Sie sehnte sich danach, ihre Liebe zu bekennen, über eine Zukunft zu sprechen, in der sie zusammen sein konnten, aber das wäre nicht loyal dem Mann gegenüber gewesen, der ihnen beiden vertraute. Ganz plötzlich wurde ihr bewusst, dass sie kurz davor gewesen war, sich dem Mann hinzugeben, den sie mehr liebte, als sie es sich jemals erträumt hatte, und ihr lieber Percy lag oben mit ständigen Schmerzen, brauchte sie, vertraute ihr. Auf einmal durchzuckte sie Abscheu über ihr eigenes Verhalten. Wie konnte sie einen Mann, der so viel für sie getan hatte, so abscheulich behandeln?
„Ich weiß, wir müssen warten, aber eines Tages …“, begann Brock, doch sie stieß ihn von sich, schüttelte den Kopf, und Entsetzen über das, was sie da tat, erfüllte sie.
„Nein, wir dürfen so etwas nicht einmal denken. Wir müssen an Percy denken. Er vertraut uns, Brock. Das hier ist falsch. Schlecht.“
Brock trat zurück, sah sie an, bemerkte das Entsetzen in ihren Augen, und ließ sie los. Dabei trat ein so schmerzvoller Ausdruck in sein Gesicht, dass Samantha ihre Worte am liebsten zurückgenommen hätte, aber sie konnte sich nur abwenden, so durcheinander fühlte sie sich.

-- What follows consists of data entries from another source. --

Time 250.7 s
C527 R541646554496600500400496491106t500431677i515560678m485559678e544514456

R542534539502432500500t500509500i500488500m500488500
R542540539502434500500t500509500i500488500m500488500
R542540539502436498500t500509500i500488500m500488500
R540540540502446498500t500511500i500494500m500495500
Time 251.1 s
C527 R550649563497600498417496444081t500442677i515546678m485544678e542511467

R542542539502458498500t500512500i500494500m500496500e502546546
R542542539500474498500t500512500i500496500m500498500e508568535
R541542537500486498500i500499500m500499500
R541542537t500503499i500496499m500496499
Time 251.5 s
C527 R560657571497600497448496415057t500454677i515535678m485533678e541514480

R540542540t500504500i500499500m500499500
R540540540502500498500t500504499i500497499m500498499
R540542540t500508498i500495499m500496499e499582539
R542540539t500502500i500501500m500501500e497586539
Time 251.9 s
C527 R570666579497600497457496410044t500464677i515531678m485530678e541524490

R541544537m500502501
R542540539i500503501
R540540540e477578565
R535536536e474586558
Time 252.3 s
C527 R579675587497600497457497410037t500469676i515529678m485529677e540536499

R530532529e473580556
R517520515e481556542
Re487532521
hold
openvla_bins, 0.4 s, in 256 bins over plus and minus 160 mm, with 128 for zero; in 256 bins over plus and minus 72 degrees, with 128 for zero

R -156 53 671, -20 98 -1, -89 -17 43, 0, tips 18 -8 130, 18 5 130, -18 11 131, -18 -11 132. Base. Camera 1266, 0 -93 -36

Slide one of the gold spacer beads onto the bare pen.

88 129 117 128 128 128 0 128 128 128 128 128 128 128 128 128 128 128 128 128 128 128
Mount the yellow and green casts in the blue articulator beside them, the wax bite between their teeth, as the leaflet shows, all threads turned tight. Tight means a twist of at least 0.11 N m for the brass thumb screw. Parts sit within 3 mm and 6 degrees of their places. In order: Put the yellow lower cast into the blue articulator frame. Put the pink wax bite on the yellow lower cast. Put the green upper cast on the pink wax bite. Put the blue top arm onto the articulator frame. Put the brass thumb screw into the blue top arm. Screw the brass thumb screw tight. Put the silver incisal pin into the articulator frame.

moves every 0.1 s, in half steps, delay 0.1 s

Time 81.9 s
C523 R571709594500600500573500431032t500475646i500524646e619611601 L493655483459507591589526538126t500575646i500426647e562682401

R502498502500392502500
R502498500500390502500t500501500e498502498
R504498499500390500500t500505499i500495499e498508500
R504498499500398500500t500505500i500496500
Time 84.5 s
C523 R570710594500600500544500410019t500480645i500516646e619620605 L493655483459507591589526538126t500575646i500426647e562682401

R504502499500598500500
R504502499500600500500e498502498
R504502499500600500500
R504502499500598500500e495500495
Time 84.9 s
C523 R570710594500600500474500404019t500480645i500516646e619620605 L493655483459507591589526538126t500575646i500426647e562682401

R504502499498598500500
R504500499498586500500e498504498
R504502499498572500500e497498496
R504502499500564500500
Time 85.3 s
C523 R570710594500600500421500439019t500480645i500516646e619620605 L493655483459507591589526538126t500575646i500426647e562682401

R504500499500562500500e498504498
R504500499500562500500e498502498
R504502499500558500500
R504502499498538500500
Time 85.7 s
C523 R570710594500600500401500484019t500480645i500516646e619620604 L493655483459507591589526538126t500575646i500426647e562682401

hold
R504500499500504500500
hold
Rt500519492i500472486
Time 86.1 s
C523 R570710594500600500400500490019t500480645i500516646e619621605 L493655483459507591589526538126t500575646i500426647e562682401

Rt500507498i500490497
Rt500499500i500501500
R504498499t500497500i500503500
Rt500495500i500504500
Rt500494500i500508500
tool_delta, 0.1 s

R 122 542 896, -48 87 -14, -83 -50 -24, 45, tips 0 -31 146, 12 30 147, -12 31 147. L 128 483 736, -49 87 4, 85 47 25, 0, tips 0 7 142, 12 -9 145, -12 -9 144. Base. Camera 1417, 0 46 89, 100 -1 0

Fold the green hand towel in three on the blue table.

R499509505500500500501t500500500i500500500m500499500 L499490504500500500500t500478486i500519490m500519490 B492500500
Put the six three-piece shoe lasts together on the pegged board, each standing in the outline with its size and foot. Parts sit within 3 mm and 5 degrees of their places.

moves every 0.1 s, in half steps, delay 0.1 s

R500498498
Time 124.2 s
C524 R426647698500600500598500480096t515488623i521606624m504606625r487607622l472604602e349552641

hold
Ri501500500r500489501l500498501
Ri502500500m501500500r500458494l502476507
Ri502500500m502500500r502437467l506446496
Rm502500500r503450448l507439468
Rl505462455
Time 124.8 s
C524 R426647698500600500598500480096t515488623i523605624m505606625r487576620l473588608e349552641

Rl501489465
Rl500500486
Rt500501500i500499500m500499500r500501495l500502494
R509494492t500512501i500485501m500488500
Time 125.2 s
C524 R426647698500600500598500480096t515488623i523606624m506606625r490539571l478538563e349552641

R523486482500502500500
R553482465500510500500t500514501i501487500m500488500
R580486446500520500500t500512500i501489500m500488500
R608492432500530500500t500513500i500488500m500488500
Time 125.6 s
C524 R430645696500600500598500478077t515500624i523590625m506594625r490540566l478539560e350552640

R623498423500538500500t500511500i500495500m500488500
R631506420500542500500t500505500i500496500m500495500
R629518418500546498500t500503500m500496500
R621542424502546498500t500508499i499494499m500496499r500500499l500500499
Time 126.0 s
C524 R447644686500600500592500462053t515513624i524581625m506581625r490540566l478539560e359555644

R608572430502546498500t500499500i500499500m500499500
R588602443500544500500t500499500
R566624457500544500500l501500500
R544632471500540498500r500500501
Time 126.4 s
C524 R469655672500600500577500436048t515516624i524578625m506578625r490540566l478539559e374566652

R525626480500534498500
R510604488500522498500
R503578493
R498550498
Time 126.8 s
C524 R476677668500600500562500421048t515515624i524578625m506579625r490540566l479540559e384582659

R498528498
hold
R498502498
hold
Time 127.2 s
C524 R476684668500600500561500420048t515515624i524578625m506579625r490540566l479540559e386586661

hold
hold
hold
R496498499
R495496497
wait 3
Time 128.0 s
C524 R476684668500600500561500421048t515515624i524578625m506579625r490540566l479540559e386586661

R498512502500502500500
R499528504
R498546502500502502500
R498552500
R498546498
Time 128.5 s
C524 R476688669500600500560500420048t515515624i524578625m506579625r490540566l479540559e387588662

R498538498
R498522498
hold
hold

„Ich werde nicht mehr zu Besuch kommen, bis ich zum Regiment zurückkehre“, sagte er. „Aber wenn Sie irgendetwas brauchen, gehen Sie zu meinem Vater. Er wird Ihnen helfen.“
Samantha blieb allein zurück, und sie glaubte, das Herz würde ihr brechen, aber da wusste sie noch nicht, dass noch Schlimmeres sie erwartete. Der Schmerz, den sie jetzt empfand, würde noch um ein Zehnfaches anwachsen und für immer bei ihr bleiben.
Major Harry Brockley, von seinen Freunden Brock genannt, stand vor dem Kloster und starrte auf die abweisenden grauen Mauern. Er hatte diesen Ort zum letzten Mal besucht, und das Gefühl der Leere, das er empfand, schien ihn vollkommen auszufüllen.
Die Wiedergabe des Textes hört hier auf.